IFEMaster From , joined Dec 1969, posts, RR:
Reply 2, posted (9 years 11 months 3 weeks 4 days 19 hours ago) and read 1689 times:
Quoting DeltaGator (Reply 1): Funny. And now we see the root cause of higher airline fares...bloated software development. They should have gone the Microsoft Excel route and put in a flight simulator.
Speaking as someone with experience in interactive software development (my company is a software house and I'm a senior project manager in Development), this software calls data from a (very) large database, it is likely that this easter egg is simply an embedded test that was programmed during development to verify the procedure call of the 'Continue' button. The fact that they left that procedure in the code isn't anything to do with bloated software development; it's a 'tag' of the development team.
I've worked for three software houses, and leaving an embedded 'tag' in the software somewhere is nothing new and is not 'bloating' software development. In fact, I would go as far as saying that I bet it isn't even an internal Alaska development; they have mostly likely outsourced it.
Abefroman329 From United States of America, joined Oct 2005, 158 posts, RR: 0
Reply 3, posted (9 years 11 months 3 weeks 4 days 19 hours ago) and read 1680 times:
And why in the world would they have put this in on purpose? Do you really think AS wants passengers clogging up the checkin lines with the Easter Egg process so they can see a picture of the software developers?

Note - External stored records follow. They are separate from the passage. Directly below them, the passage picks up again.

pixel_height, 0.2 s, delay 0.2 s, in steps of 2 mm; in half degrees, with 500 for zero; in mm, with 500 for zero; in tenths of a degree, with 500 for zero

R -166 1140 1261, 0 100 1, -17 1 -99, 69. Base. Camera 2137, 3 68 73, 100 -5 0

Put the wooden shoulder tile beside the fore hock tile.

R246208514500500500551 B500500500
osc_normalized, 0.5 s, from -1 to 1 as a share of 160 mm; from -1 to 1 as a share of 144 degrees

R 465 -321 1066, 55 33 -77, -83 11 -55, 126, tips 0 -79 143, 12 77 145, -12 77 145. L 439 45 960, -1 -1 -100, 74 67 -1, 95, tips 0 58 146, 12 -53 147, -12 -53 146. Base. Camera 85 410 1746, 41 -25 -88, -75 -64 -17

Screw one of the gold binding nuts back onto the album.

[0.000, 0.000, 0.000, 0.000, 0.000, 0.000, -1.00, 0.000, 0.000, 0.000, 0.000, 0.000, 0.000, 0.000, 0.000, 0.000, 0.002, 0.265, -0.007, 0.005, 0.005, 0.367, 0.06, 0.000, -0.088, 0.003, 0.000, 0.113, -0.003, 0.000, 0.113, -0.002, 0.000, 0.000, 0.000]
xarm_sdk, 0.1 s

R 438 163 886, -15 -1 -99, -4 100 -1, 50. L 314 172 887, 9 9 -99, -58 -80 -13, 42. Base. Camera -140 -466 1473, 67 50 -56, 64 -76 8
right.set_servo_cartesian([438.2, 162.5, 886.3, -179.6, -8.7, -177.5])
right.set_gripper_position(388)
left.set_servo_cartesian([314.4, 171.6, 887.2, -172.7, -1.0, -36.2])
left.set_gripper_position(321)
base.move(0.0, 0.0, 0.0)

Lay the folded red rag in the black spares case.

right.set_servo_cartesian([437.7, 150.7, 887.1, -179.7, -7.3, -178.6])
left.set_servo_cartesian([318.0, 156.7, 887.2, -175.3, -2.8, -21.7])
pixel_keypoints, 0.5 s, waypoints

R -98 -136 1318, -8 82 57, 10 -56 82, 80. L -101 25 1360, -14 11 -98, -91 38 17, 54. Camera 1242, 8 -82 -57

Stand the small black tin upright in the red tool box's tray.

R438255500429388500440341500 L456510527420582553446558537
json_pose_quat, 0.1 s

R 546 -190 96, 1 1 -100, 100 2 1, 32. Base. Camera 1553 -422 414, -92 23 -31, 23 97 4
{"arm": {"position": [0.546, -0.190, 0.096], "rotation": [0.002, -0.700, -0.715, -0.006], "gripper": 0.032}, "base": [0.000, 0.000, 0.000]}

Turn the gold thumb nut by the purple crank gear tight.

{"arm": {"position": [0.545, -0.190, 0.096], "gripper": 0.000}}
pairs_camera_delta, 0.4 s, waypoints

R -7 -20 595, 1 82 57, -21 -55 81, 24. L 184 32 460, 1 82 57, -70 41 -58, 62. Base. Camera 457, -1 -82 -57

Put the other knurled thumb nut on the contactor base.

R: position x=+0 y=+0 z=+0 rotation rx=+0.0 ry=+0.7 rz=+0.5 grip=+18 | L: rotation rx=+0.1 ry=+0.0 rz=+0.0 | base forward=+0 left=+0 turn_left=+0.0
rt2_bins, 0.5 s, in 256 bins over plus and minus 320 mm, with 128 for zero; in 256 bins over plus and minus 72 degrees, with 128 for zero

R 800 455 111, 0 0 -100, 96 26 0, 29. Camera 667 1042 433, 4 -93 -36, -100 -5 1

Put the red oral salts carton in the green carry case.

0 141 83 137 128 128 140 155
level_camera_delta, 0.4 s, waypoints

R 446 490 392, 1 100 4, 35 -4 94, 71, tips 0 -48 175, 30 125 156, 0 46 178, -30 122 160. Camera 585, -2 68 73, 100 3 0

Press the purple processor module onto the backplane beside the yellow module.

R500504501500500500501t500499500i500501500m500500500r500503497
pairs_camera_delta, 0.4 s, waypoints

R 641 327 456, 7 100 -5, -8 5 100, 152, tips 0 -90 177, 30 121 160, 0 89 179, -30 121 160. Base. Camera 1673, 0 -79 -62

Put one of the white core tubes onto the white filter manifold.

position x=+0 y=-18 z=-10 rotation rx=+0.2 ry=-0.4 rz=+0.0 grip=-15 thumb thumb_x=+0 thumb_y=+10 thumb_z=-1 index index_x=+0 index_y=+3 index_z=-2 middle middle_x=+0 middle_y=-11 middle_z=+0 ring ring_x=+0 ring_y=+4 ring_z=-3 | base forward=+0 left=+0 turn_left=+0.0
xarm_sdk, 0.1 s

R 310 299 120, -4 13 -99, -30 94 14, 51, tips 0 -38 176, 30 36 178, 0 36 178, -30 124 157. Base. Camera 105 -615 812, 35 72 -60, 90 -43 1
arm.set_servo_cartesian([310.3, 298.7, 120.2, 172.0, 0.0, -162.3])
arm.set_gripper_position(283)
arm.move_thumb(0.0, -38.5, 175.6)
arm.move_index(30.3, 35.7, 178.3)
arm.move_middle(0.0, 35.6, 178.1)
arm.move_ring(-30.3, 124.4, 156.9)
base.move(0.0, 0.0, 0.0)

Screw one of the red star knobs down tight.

Chase From United States of America, joined Nov 2005, 1054 posts, RR: 0
Reply 4, posted (9 years 11 months 3 weeks 4 days 19 hours ago) and read 1642 times:
I agree with both sides. I used to work on the website for an airline. Often if we were making a link from page A to page B, but page B hadn't been written yet, we would make the link be to somewhere like www.yahoo.com, and then go change it when page B had been written. Sometimes things like that slip through and get into the "live" website. Of course, sometimes people just do silly stuff, too. Once a developer who shall remain nameless put a picture of his dog on that website, and it stayed for a month. There was no page that included the picture, but if you knew the magic URL you could go to www.(the airline).com/(some directory)/(name of the picture).jpg
Afay1 From United States of America, joined Oct 2001, 1293 posts, RR: 2
Reply 5, posted (9 years 11 months 3 weeks 4 days 19 hours ago) and read 1627 times:
It's not an easter egg, but USairways' kiosks will check you in as someone with a similar name regardless of your credit card scan if you already checked-in online. This has happened to me 3 times so far!
As I stated before, it is put there to test remote procedure calls during the Dev/QA process. The fact that it wasn't removed is no big deal. It happens all the time in many types of software. Heck, I bet there's even easter eggs in the apps that serve this forum.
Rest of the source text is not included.